United States Court of Appeals,
Fourth Circuit.

Argued Jan. 12, 1979.
Decided Dec. 20, 1979.

Richard N. League, Asst. Atty. Gen., Raleigh, N. C. (Rufus L. Edmisten, Atty. Gen. of N. C., Raleigh, N. C., on brief), for appellant.

T. Paul Hendrick, Winston Salem, N. C. (P. B. Whiting, Winston Salem, N. C., on brief), for appellee.

Before HAYNSWORTH, Chief Judge, MILLER, Judge,*, and PHILLIPS, Circuit Judge.

HAYNSWORTH, Chief Judge:


The district court granted habeas corpus relief to this state prisoner who attacked his conviction, entered upon a plea of guilty, upon the ground of gross misadvice by his lawyer respecting the effect of the new sentence upon his parole eligibility date. North Carolina has appealed upon the ground that the parole eligibility date is but a collateral consequence of the plea of which Strader need not have been informed. It urges us to apply the rule in a case in which there was positive misinformation. We decline to do so.

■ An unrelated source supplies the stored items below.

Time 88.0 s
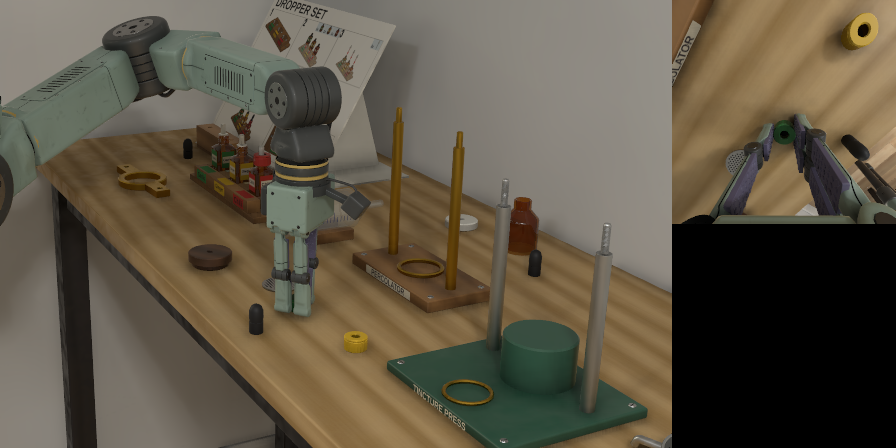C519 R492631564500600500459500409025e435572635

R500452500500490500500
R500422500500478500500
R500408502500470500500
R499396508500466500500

In 1968 a forty-five to fifty-five year indeterminate sentence was imposed upon Strader on robbery and burglary convictions. He escaped from prison in April 1974 and, after his recapture, was put to trial in 1975 upon charges of armed robbery and conspiracy said to have been committed by him while on escape. After presentation of the state's case in the 1975 trial, the lawyers agreed upon a plea bargain. The tentative agreement was that Strader would plead guilty to both offenses, and would be sentenced to thirty years on the armed robbery conviction, to be served concurrently with the 1968 sentence, and to five to ten years on the conspiracy charge, to be served consecutively to the 1968 sentence.

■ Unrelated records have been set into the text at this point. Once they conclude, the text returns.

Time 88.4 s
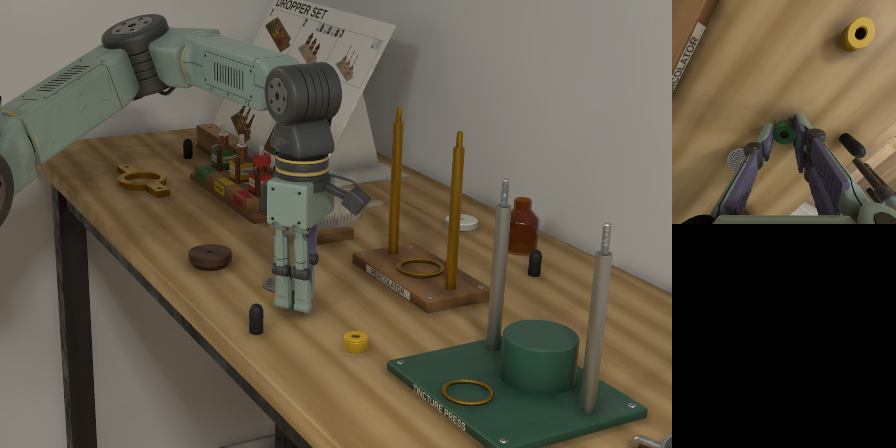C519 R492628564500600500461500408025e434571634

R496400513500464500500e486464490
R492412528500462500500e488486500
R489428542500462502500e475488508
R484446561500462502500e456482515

In 1975 Strader was thirty-six years old.


Strader and the lawyer realized, of course, that imposition of the consecutive five to ten year sentence would postpone Strader's parole eligibility date by one-fourth of the five-year minimum. They knew, too, that imposition of the thirty-year sentence on the armed robbery conviction itself would not prolong the time during which Strader would languish in jail if he were not paroled, but Strader expressed concern that the thirty-year sentence might further postpone his parole eligibility date. He was assured by the lawyer that it would not. The advice was wrong, for under the published regulations of the North Carolina Department of Correction imposition of the thirty-year concurrent sentence clearly required a recomputation of the period to be served to establish parole eligibility, so that it would be fixed at one-fourth of the combined 1975 sentences.

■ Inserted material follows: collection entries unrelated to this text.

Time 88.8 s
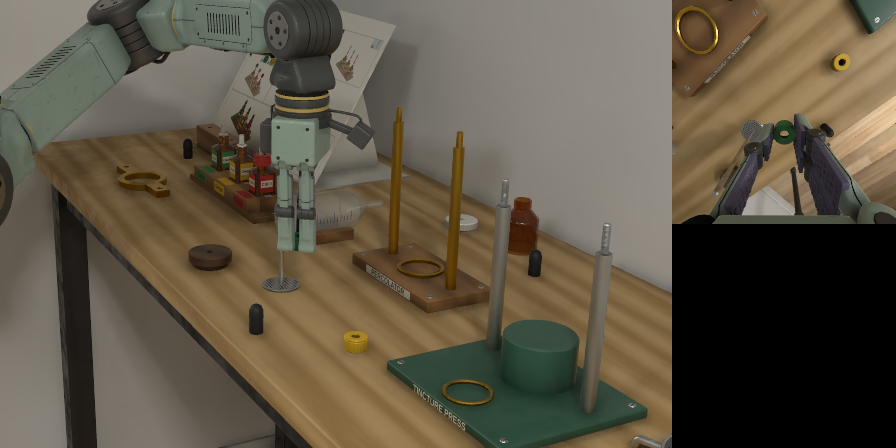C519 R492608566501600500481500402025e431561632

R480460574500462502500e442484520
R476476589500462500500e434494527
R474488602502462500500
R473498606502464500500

The district court found that his parole eligibility date was of great importance to Strader and that he would not have entered his guilty plea if he had been correctly advised about the effect of the new sentences upon that eligibility date. He had only a few more years to serve before parole eligibility date on the 1968 sentence would have been reached, and his primary concern in 1975 was with the impact of the new sentences upon parole eligibility. The findings of fact are very substantially supported on the record, and are not challenged by North Carolina.


Clearly, Strader did not receive the effective assistance of counsel, which the Constitution guarantees.1 This was not just a prediction which was not realized. The lawyer could have discovered the applicable rule had he looked in the published material, but he did not. The result was that Strader entered his guilty plea believing that his new eligibility date would be several years sooner than the regulations permitted.


The imposition of a sentence or sentences may have a number of collateral consequences, and a plea of guilty is not rendered involuntary in a constitutional sense if the defendant is not informed of all of the possible indirect and collateral consequences.2 Ordinarily, parole eligibility is such an indirect and collateral consequence, of which a defendant need not be specifically advised by the court or counsel before entering a plea of guilty.


One would not suppose that the collateral consequence rule, which exempts some consequences from the positive disclosure requirement, would apply in a situation in which the defendant's guilty plea was induced by actual misadvice respecting some collateral consequence when that consequence was of substantial importance to the defendant. There are, however, two cases which hold that it does.


In United States v. Parrino, 212 F.2d 919 (2d Cir. 1954), the defendant, an alien, was assured by his lawyer that the entry of a guilty plea would not make him deportable. The defendant sought to withdraw his plea when he found that it had made him deportable. Over the dissent of Judge Frank, a panel of the Second Circuit Court of Appeals denied relief.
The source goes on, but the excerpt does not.